Une femme qui porte sur la tête la preuve de sa soumission à la charia ne peut pas être engagée pour la démocratie


Même s’ils n’étaient pas parfaits, l’apparition des régimes démocratiques dans le monde musulman, lors de la première moitié du XXe siècle, a été une étape historique dans cette partie du monde. L’arrivée de Khomeini au pouvoir en Iran en 1979 et l’instauration d’un régime théocratique islamique a marqué réellement le début de la fin de cette étape qui a fait rêver beaucoup de populations dans le monde musulman. Le recul de la démocratie a été accompagné partout d’un retour au port du voile, l’arme de guerre des islamistes. Khomeini l’a imposé aux Iraniennes dès son arrivée au pouvoir dans sa version la plus intégriste et le phénomène s’est très vite répandu, et plus rapidement que prévu, dans tout le monde musulman.
La charia ne reconnaît pas la démocratie
Dans une publication sur twitter Florence Bergeaud-Blackler présente Dalia Ziada comme une intellectuelle engagée pour la démocratie au Moyen-Orient, car elle met en garde l’Europe contre les Frères musulmans. Le problème est que cette femme porte le voile, c’est-à-dire elle porte “sur la tête le signe de sa soumission à la charia ” ( Razika Adnani, Ces femmes qui menacent les acquis des femmes https://www.razika-adnani.com/ces-femmes-qui-menacent-les-acquis-des-femmes/, Marianne 2020), ne peut pas être engagée pour la démocratie. La démocratie est fondée sur l’égalité et la liberté comme principes, ce que la charia, le Droit musulman mis en place entre environ le VIIe siècle et le X siècle, ne reconnaît pas.
C’est cette même charia, à laquelle les démocrates musulmans n’ont pas voulu totalement renoncer au XXe siècle et précisément dans le domaine de la famille pour empêcher les femmes d’être juridiquement égales aux hommes, qui a été la cause principale qui a permis aux islamistes de gagner leur bataille contre les démocrates dans les pays musulmans. C’est ce que j’explique dans mon étude publiée par Fondapol : Maghreb, l’impact de l’islam sur l’évolution sociale et politique. À moins qu’il ne s’agisse de “shura” que les islamistes (ceux pour qui l’islam est une religion et en même temps une politique) présentent comme une démocratie spécifique pour les musulmans.
Une femme qui porte le voile ne peut pas être démocrate.
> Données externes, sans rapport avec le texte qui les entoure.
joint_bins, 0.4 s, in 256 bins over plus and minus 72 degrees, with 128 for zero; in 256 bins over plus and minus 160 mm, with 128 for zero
Le voile est une pratique qui instaure l’inégalité entre les femmes et les hommes alors que la démocratie instaure l’égalité. Il suffit de se rappeler que le voile est imposé aux femmes et non aux hommes. Il leur est imposé par les hommes comme signe de leur infériorité. Le voile infériorise la femme et déshumanise l’homme, alors que la démocratie valorise l’humain en lui reconnaissant sa capacité à être maître de son destin.
Être contre les Frères musulmans n’est pas une preuve qu’on est contre l’islamisme ou l’islam politique
Une femme vivant en Europe qui porte le voile, l’arme de guerre des islamistes, ne peut pas mettre en garde les Européens contre l’islamisme activiste, de même le fait qu’une femme soit contre les Frères musulmans n’est pas une preuve qu’elle soit contre l’islamisme ou l’islam politique. Autrement dit, ce n’est pas une preuve qu’elle lutte pour un islam qui soit une religion seulement et non une religion et en même temps une politique.
Les Frères musulmans représentent une partie de l’islamisme, ou de l’islam politique. C’est en effet une grande erreur de croire qu’il suffit qu’une personne soit contre un groupe islamiste (qui pratique un islam politique) pour affirmer qu’elle n’est pas elle-même islamiste ou qu’elle sépare l’islam de la politique. La réalité, politique et historique, montre que deux groupes peuvent s’opposer et même se faire la guerre alors qu’ils utilisent tous les deux l’islam comme moyen pour prendre ou exercer le pouvoir, comme c’est le cas des chiites et des sunnites. Je l’ai souligné dans mon ouvrage « Le blocage de la raison dans la pensée musulmane », publié en 2011 dans ma critique de l’écrivain jordanien Chaker al-Nabourci qui prétendait que le premier calife omeyyade était laïc, car il s’était opposé à Ali, dernier calife « bien guidé », qui était un religieux.
Présenter une femme qui porte le voile comme une démocrate qui lutte contre l’islamisme est la meilleure manière de faire la promotion du port du voile. On ne peut pas être contre le port du voile, le dénoncer quand il s’agit des autres et en faire la promotion quand cela nous arrange. Les islamistes se nourrissent de ce genre d’ambiguïtés et d’erreurs.